Какое-то время после суда он отлёживался в своей спальне и оставался бы там и по сей день, но Родольфус не позволил ему этого. Сперва он просто приходил к нему и садился рядом, а потом начинал что-нибудь рассказывать. О том, что происходит в Британии, о том, что именно он продаёт, о том, куда решил перебираться… а потом задал этот вопрос про Ойгена.
— Увидеть, — ответил Родольфус. — Попрощаться. Говорят, что тело без души живёт недолго.
— Не с кем там прощаться, — резко ответил Рабастан и тогда впервые сел в постели. — Это просто оболочка. Ойгена там нет.
— Прости, — Родольфус, кажется, смутился, и некоторое время они молчали.
— Скажи, — спросил вдруг Рабастан, не глядя на Родольфуса, — люди так воспринимают смерть?
— Все по-разному, — сказал Родольфус после некоторой паузы. — Но, в целом, да.
— Но ведь даже магглы знают, что душа не умирает, — Рабастан ищуще смотрел на брата, сам не зная, что хочет от него услышать.
— Верят, — поправил его Родольфус. — Но не знают. Далеко не все. Даже для волшебников душа — понятие не то чтобы абстрактное, но… Мало ведь кто может пообщаться с умершим. Смерть, как правило, воспринимается ими как финал. Если это кто-то близкий — это больно.

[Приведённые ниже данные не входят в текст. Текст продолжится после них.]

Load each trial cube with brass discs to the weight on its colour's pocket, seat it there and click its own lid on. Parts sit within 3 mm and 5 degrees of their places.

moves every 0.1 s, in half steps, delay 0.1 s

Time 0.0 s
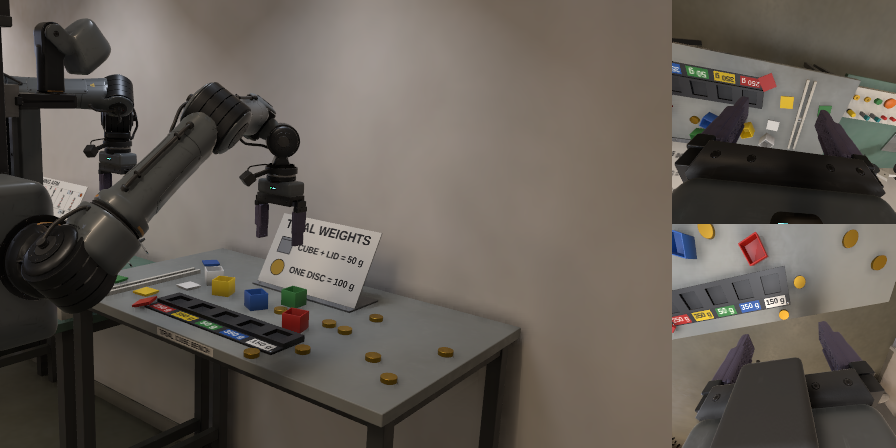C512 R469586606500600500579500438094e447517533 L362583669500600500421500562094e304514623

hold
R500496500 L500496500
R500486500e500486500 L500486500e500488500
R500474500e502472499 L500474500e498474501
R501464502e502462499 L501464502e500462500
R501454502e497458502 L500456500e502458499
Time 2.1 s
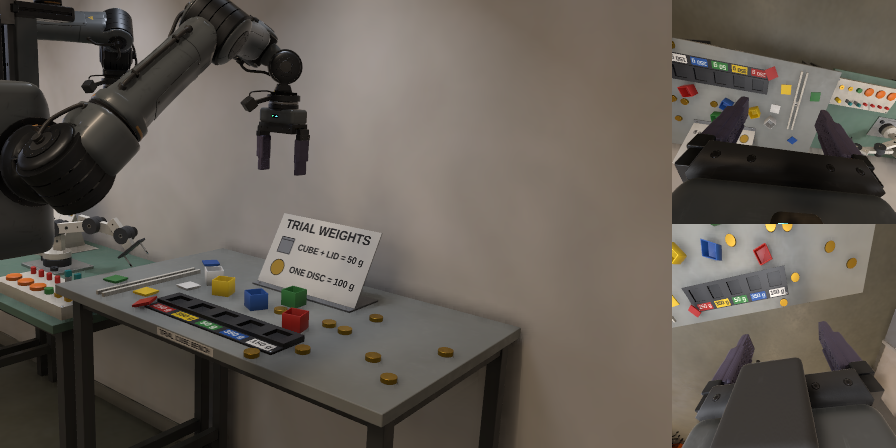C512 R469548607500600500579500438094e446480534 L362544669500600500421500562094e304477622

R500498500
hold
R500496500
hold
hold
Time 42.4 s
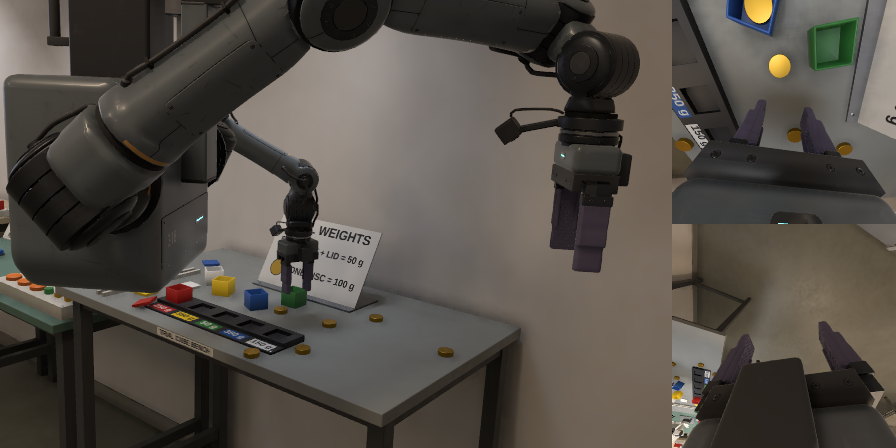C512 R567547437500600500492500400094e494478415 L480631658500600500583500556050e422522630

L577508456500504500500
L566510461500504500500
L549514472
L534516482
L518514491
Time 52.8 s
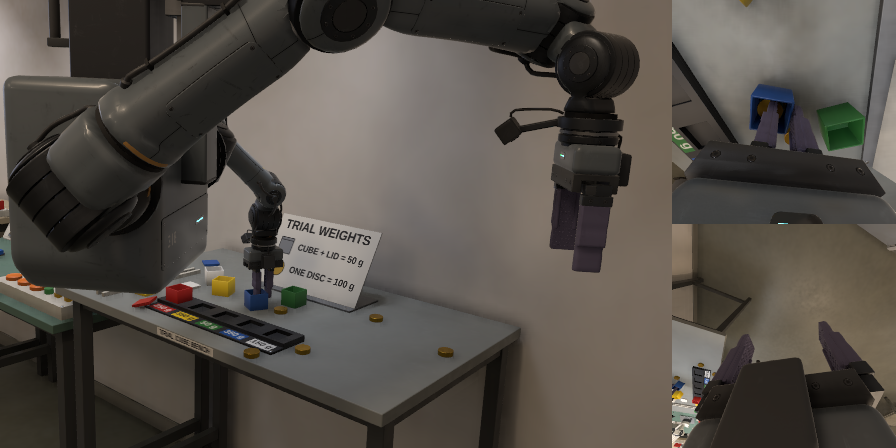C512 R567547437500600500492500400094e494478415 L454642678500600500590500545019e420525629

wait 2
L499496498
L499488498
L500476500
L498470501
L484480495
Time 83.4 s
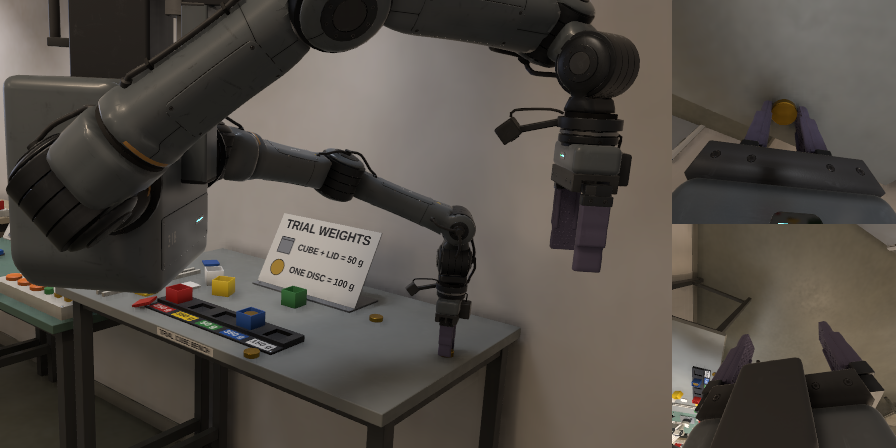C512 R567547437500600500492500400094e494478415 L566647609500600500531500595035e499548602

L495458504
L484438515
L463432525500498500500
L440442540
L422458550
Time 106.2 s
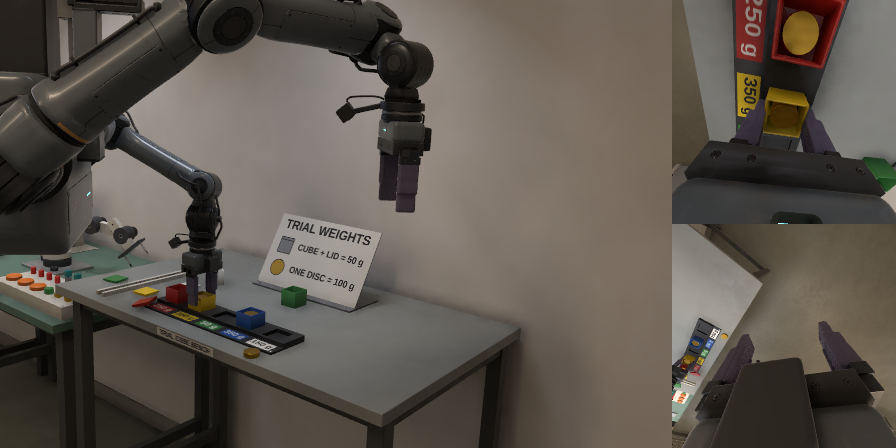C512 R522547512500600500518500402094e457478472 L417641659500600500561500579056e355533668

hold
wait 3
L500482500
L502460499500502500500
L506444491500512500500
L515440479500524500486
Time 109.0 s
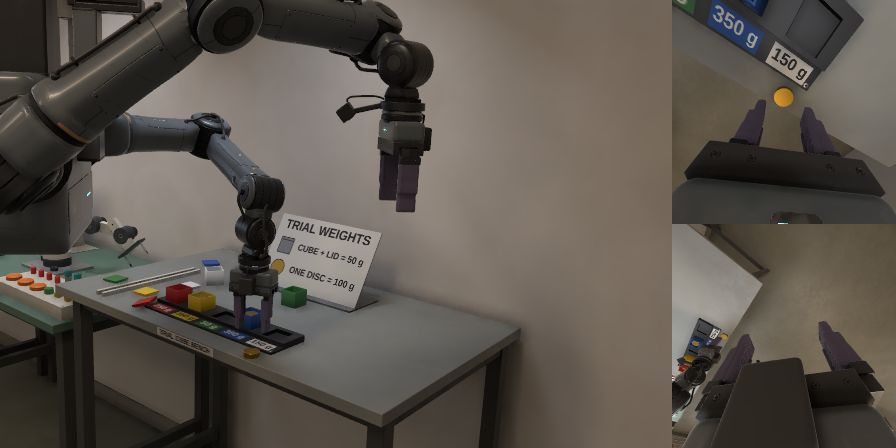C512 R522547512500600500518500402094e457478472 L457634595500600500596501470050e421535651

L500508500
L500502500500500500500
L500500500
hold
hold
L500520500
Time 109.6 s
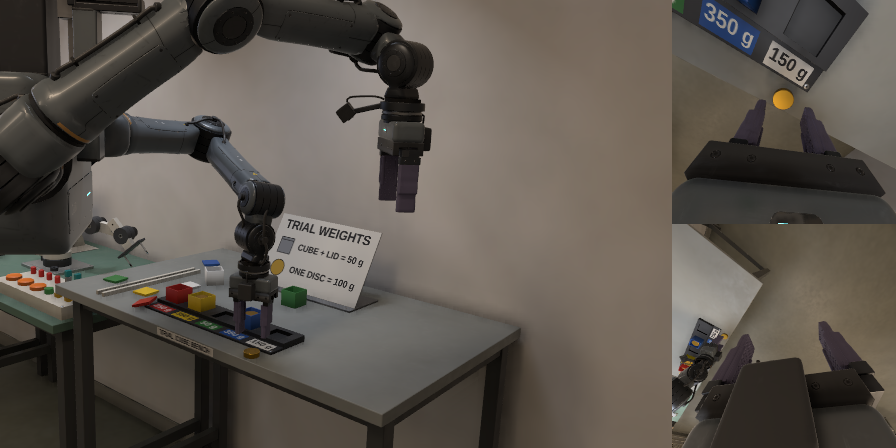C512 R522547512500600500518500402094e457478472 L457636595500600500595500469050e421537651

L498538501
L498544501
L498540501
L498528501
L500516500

— Если это так, — помолчав, сказал Рабастан, — нас многие хотят убить. И я их понимаю
— Хотят, — подтвердил Родольфус. — Но мало кто пойдёт на это. К тому же, как ни странно, ты нравишься газетчикам. У них вышла весьма сентиментальный образ, пусть нам с тобой это и стоило небольшого состояния.
Рабастан непонимающе нахмурился, но вопросов задавать не стал. Газетчики… Мерлин, какое ему дело?
Этот разговор не то чтобы встряхнул Рабастана, но заставил его встать и начать хотя бы имитировать обычную жизнь. Впрочем, имитация выходила очень бледной: теперь вместо того, чтобы лежать, Рабастан почти все дни сидел, глядя в окно на зимнее море и на летающих над ним чаек, и не думал ни о чём. Просто смотрел — и вздрагивал, когда кто-то обращался к нему. Есть он по-прежнему не мог — у него просто не получалось проглотить даже тщательно разжёванный кусок, да и он воду вливал в себя буквально силой. Впрочем, Рабастан старался, не желая делать больно ни Маркусу, ни брату. И потом, так умереть было бы совсем уж глупо. Да и не хотел он умирать — он вообще ничего не хотел. Но Родольфусу, наверное, потребуется помощь с переездом — да и Маркуса оставлять одного было бы неправильно.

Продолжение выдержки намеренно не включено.